委身於長安之後,阿幸便清楚:他才是上天為她準備的男人。她並未覺出他們乃是真正的“夫妻”也不覺得他們之間情熾似火。阿幸性情爽快。上天創造了男女,正像貝合遊戲一樣,必定為每一個貝殼準備與其相應的另一半。她認為,自己和長安便是貝合相配的一對。
長安和尋常人不同,他非安分之人。阿幸也一樣,她曾經嫁到灰屋家,丈夫在她眼中卻是個難托終身的小兒。
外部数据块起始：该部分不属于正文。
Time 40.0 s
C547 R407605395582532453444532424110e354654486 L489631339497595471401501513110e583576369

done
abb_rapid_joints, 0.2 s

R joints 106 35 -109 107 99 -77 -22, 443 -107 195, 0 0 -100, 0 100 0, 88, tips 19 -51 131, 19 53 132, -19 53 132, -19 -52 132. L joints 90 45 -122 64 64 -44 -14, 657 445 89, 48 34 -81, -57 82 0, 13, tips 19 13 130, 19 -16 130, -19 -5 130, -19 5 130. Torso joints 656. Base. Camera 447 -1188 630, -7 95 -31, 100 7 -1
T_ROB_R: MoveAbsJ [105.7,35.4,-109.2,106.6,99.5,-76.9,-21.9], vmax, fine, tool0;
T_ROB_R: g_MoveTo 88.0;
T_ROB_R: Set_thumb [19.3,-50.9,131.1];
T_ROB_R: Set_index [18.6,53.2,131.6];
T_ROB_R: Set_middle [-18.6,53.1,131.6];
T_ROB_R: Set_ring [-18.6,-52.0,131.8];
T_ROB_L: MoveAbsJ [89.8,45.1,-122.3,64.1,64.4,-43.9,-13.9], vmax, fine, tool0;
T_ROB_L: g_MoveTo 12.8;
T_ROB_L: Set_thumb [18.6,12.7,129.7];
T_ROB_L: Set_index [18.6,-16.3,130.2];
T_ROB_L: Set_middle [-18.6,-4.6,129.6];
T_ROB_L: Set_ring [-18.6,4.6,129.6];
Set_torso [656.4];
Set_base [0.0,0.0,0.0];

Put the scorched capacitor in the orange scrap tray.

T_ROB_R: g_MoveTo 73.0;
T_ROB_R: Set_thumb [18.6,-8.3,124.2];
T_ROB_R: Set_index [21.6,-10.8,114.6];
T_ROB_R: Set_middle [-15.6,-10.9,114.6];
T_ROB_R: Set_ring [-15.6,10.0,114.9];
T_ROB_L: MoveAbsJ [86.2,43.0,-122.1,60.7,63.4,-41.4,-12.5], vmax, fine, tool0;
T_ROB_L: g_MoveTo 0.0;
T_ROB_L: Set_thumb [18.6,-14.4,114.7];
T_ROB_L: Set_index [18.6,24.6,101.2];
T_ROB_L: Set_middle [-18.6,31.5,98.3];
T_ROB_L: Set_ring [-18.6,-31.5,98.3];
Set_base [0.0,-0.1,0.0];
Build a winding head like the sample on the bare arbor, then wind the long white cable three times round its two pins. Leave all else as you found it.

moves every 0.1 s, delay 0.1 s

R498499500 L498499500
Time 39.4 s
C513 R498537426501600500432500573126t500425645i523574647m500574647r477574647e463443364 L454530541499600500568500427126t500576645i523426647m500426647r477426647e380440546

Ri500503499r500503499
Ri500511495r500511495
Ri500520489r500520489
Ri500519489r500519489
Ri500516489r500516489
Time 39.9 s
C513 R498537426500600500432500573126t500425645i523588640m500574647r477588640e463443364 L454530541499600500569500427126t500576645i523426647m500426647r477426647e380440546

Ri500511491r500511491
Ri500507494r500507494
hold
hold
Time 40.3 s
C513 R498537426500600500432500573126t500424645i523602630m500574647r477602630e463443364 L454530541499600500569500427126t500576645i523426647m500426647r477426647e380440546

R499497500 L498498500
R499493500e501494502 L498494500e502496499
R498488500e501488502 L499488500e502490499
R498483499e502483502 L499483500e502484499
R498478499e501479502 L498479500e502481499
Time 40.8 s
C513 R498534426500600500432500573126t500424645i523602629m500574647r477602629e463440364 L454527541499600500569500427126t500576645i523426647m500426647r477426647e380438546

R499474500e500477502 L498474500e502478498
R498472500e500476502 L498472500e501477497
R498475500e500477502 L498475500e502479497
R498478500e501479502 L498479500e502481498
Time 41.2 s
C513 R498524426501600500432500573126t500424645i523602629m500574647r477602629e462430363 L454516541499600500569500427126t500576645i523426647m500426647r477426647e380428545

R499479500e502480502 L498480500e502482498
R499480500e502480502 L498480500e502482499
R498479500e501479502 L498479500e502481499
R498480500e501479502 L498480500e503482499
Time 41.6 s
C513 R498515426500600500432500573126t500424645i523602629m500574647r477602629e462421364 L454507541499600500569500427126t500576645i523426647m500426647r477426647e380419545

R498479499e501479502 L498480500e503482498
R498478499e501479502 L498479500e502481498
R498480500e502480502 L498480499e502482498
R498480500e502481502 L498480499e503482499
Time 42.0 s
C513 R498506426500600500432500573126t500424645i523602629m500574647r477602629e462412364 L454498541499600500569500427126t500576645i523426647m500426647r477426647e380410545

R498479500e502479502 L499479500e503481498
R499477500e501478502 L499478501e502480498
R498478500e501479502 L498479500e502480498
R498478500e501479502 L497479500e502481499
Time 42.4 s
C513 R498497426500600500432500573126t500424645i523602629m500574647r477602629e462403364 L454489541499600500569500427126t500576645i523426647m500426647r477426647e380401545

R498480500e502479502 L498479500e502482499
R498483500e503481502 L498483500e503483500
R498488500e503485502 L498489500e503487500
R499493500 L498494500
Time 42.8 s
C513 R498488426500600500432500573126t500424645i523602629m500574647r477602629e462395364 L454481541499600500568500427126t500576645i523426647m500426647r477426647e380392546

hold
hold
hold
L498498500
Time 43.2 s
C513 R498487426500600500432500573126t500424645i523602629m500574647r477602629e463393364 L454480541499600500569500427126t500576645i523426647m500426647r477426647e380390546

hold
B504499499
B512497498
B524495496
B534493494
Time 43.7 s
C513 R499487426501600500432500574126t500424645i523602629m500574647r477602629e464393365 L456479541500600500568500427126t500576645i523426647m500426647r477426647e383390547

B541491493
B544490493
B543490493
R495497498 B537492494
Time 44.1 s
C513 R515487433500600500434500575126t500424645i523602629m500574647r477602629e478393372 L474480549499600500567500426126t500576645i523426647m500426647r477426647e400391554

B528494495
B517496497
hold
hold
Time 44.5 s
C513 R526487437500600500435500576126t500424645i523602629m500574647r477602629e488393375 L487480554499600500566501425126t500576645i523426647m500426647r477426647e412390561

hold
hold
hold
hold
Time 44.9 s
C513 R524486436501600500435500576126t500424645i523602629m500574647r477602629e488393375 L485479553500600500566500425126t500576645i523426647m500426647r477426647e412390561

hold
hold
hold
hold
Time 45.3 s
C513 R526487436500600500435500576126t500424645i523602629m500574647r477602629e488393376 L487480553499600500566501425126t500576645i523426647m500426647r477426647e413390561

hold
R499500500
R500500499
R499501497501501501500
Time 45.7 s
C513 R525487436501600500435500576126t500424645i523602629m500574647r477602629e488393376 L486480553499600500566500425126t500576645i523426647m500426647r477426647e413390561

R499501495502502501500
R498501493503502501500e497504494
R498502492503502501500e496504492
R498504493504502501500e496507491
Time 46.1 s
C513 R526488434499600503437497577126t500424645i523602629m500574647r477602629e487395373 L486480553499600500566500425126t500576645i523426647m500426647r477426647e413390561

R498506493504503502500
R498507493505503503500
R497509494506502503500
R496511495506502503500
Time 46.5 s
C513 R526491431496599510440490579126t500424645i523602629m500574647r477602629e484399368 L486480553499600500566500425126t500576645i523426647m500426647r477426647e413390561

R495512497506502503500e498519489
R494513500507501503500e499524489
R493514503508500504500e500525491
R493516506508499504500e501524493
隻要給他些好臉,他便放肆起來,但若沉下臉來,他隻會哭鬧——他完全不合她心意。她曾把這些話直言不諱告訴公婆。她本想忍受下去,婆家卻把她趕了出來。
阿幸從此解脫了。但長安不同,他行事往往細心謀劃,絲毫不敢大意。她並不認為他有著超群的才智和德行,但也非笨蛋一個、惡人一個。起碼,在第一次和長安同床共枕之後,阿幸才知何為真正的男女之情。完全就像貝合遊戲,二人如魚得水。名分倒無妨,既然上天讓她遇見了另一半,她便想:盡情享受,投入其中。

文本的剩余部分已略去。